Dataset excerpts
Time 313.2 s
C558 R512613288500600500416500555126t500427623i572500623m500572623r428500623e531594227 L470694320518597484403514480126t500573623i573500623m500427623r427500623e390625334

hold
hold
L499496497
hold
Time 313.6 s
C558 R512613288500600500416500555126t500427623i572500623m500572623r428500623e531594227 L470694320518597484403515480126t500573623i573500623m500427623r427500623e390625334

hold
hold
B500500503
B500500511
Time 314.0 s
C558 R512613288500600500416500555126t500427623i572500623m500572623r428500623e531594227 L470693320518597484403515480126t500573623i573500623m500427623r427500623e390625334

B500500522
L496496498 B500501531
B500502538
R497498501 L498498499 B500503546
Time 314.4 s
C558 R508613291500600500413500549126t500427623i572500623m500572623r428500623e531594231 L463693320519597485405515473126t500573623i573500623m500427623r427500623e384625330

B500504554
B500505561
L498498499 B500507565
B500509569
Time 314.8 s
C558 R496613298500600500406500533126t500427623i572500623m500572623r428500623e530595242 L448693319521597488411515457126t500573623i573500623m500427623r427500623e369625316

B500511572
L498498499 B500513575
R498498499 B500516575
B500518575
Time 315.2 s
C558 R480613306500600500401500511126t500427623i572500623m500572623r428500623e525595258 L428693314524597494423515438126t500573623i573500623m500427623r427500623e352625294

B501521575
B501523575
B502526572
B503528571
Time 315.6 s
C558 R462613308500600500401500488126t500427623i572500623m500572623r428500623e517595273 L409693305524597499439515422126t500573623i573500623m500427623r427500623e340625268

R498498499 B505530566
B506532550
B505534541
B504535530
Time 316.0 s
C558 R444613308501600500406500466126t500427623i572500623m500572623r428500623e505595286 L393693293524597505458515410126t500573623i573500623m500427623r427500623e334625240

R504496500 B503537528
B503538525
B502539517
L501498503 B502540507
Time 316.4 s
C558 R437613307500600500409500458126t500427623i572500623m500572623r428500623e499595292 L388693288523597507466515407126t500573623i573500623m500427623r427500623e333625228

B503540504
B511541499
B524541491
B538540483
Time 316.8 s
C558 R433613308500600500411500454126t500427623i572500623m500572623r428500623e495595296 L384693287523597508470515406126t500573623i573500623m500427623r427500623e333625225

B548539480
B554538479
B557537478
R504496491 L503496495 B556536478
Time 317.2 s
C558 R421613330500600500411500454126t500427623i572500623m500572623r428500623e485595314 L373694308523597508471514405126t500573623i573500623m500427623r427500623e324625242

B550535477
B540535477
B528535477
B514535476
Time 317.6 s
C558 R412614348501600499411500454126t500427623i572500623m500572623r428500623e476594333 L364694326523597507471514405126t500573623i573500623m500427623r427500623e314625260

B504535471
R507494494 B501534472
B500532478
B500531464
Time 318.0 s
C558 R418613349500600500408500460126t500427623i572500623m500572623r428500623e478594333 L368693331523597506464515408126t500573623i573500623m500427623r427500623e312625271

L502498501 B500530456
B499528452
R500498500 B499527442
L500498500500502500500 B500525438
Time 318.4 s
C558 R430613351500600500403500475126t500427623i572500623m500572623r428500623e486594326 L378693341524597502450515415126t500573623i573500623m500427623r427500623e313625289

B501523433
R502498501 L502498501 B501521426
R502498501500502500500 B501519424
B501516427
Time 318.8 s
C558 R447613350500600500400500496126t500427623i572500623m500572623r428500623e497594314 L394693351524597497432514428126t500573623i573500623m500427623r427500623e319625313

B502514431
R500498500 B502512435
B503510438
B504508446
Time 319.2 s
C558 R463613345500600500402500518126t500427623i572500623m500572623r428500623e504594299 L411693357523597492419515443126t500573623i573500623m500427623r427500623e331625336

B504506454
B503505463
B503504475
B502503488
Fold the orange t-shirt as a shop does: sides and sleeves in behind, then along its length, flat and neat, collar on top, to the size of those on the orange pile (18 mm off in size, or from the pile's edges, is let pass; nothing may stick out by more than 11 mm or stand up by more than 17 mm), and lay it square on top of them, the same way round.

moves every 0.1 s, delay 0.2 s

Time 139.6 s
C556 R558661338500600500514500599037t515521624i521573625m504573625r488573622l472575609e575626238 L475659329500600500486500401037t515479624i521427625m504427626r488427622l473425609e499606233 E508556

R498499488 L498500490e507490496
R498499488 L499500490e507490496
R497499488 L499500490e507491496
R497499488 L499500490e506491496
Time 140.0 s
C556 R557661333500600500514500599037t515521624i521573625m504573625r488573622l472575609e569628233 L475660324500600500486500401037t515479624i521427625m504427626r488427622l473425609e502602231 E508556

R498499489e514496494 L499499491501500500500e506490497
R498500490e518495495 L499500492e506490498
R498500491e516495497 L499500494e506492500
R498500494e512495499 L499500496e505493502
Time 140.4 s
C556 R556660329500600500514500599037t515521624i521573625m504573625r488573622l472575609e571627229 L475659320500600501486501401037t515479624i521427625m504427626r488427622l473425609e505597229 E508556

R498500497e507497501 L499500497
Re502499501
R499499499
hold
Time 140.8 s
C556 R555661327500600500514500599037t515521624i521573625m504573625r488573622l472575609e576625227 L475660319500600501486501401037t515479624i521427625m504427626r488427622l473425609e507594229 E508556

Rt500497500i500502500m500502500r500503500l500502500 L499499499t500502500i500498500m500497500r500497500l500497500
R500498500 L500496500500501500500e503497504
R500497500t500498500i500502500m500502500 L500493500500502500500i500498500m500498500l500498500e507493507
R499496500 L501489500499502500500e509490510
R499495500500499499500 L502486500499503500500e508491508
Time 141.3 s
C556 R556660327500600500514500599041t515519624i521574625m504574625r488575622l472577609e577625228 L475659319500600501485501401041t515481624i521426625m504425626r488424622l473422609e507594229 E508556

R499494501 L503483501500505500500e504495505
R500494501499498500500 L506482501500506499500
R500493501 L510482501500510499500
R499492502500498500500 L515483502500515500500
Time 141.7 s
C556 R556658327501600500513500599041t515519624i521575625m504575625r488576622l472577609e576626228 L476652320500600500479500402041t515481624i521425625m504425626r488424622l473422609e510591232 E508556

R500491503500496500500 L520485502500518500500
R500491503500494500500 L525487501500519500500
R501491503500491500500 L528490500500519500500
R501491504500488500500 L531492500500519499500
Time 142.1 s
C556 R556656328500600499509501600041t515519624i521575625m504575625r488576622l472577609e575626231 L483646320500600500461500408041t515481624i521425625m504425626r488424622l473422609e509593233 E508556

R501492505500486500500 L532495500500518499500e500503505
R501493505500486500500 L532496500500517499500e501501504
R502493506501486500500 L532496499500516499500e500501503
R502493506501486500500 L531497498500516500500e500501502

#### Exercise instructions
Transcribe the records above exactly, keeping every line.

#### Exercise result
Time 313.2 s
C558 R512613288500600500416500555126t500427623i572500623m500572623r428500623e531594227 L470694320518597484403514480126t500573623i573500623m500427623r427500623e390625334

hold
hold
L499496497
hold
Time 313.6 s
C558 R512613288500600500416500555126t500427623i572500623m500572623r428500623e531594227 L470694320518597484403515480126t500573623i573500623m500427623r427500623e390625334

hold
hold
B500500503
B500500511
Time 314.0 s
C558 R512613288500600500416500555126t500427623i572500623m500572623r428500623e531594227 L470693320518597484403515480126t500573623i573500623m500427623r427500623e390625334

B500500522
L496496498 B500501531
B500502538
R497498501 L498498499 B500503546
Time 314.4 s
C558 R508613291500600500413500549126t500427623i572500623m500572623r428500623e531594231 L463693320519597485405515473126t500573623i573500623m500427623r427500623e384625330

B500504554
B500505561
L498498499 B500507565
B500509569
Time 314.8 s
C558 R496613298500600500406500533126t500427623i572500623m500572623r428500623e530595242 L448693319521597488411515457126t500573623i573500623m500427623r427500623e369625316

B500511572
L498498499 B500513575
R498498499 B500516575
B500518575
Time 315.2 s
C558 R480613306500600500401500511126t500427623i572500623m500572623r428500623e525595258 L428693314524597494423515438126t500573623i573500623m500427623r427500623e352625294

B501521575
B501523575
B502526572
B503528571
Time 315.6 s
C558 R462613308500600500401500488126t500427623i572500623m500572623r428500623e517595273 L409693305524597499439515422126t500573623i573500623m500427623r427500623e340625268

R498498499 B505530566
B506532550
B505534541
B504535530
Time 316.0 s
C558 R444613308501600500406500466126t500427623i572500623m500572623r428500623e505595286 L393693293524597505458515410126t500573623i573500623m500427623r427500623e334625240

R504496500 B503537528
B503538525
B502539517
L501498503 B502540507
Time 316.4 s
C558 R437613307500600500409500458126t500427623i572500623m500572623r428500623e499595292 L388693288523597507466515407126t500573623i573500623m500427623r427500623e333625228

B503540504
B511541499
B524541491
B538540483
Time 316.8 s
C558 R433613308500600500411500454126t500427623i572500623m500572623r428500623e495595296 L384693287523597508470515406126t500573623i573500623m500427623r427500623e333625225

B548539480
B554538479
B557537478
R504496491 L503496495 B556536478
Time 317.2 s
C558 R421613330500600500411500454126t500427623i572500623m500572623r428500623e485595314 L373694308523597508471514405126t500573623i573500623m500427623r427500623e324625242

B550535477
B540535477
B528535477
B514535476
Time 317.6 s
C558 R412614348501600499411500454126t500427623i572500623m500572623r428500623e476594333 L364694326523597507471514405126t500573623i573500623m500427623r427500623e314625260

B504535471
R507494494 B501534472
B500532478
B500531464
Time 318.0 s
C558 R418613349500600500408500460126t500427623i572500623m500572623r428500623e478594333 L368693331523597506464515408126t500573623i573500623m500427623r427500623e312625271

L502498501 B500530456
B499528452
R500498500 B499527442
L500498500500502500500 B500525438
Time 318.4 s
C558 R430613351500600500403500475126t500427623i572500623m500572623r428500623e486594326 L378693341524597502450515415126t500573623i573500623m500427623r427500623e313625289

B501523433
R502498501 L502498501 B501521426
R502498501500502500500 B501519424
B501516427
Time 318.8 s
C558 R447613350500600500400500496126t500427623i572500623m500572623r428500623e497594314 L394693351524597497432514428126t500573623i573500623m500427623r427500623e319625313

B502514431
R500498500 B502512435
B503510438
B504508446
Time 319.2 s
C558 R463613345500600500402500518126t500427623i572500623m500572623r428500623e504594299 L411693357523597492419515443126t500573623i573500623m500427623r427500623e331625336

B504506454
B503505463
B503504475
B502503488
Fold the orange t-shirt as a shop does: sides and sleeves in behind, then along its length, flat and neat, collar on top, to the size of those on the orange pile (18 mm off in size, or from the pile's edges, is let pass; nothing may stick out by more than 11 mm or stand up by more than 17 mm), and lay it square on top of them, the same way round.

moves every 0.1 s, delay 0.2 s

Time 139.6 s
C556 R558661338500600500514500599037t515521624i521573625m504573625r488573622l472575609e575626238 L475659329500600500486500401037t515479624i521427625m504427626r488427622l473425609e499606233 E508556

R498499488 L498500490e507490496
R498499488 L499500490e507490496
R497499488 L499500490e507491496
R497499488 L499500490e506491496
Time 140.0 s
C556 R557661333500600500514500599037t515521624i521573625m504573625r488573622l472575609e569628233 L475660324500600500486500401037t515479624i521427625m504427626r488427622l473425609e502602231 E508556

R498499489e514496494 L499499491501500500500e506490497
R498500490e518495495 L499500492e506490498
R498500491e516495497 L499500494e506492500
R498500494e512495499 L499500496e505493502
Time 140.4 s
C556 R556660329500600500514500599037t515521624i521573625m504573625r488573622l472575609e571627229 L475659320500600501486501401037t515479624i521427625m504427626r488427622l473425609e505597229 E508556

R498500497e507497501 L499500497
Re502499501
R499499499
hold
Time 140.8 s
C556 R555661327500600500514500599037t515521624i521573625m504573625r488573622l472575609e576625227 L475660319500600501486501401037t515479624i521427625m504427626r488427622l473425609e507594229 E508556

Rt500497500i500502500m500502500r500503500l500502500 L499499499t500502500i500498500m500497500r500497500l500497500
R500498500 L500496500500501500500e503497504
R500497500t500498500i500502500m500502500 L500493500500502500500i500498500m500498500l500498500e507493507
R499496500 L501489500499502500500e509490510
R499495500500499499500 L502486500499503500500e508491508
Time 141.3 s
C556 R556660327500600500514500599041t515519624i521574625m504574625r488575622l472577609e577625228 L475659319500600501485501401041t515481624i521426625m504425626r488424622l473422609e507594229 E508556

R499494501 L503483501500505500500e504495505
R500494501499498500500 L506482501500506499500
R500493501 L510482501500510499500
R499492502500498500500 L515483502500515500500
Time 141.7 s
C556 R556658327501600500513500599041t515519624i521575625m504575625r488576622l472577609e576626228 L476652320500600500479500402041t515481624i521425625m504425626r488424622l473422609e510591232 E508556

R500491503500496500500 L520485502500518500500
R500491503500494500500 L525487501500519500500
R501491503500491500500 L528490500500519500500
R501491504500488500500 L531492500500519499500
Time 142.1 s
C556 R556656328500600499509501600041t515519624i521575625m504575625r488576622l472577609e575626231 L483646320500600500461500408041t515481624i521425625m504425626r488424622l473422609e509593233 E508556

R501492505500486500500 L532495500500518499500e500503505
R501493505500486500500 L532496500500517499500e501501504
R502493506501486500500 L532496499500516499500e500501503
R502493506501486500500 L531497498500516500500e500501502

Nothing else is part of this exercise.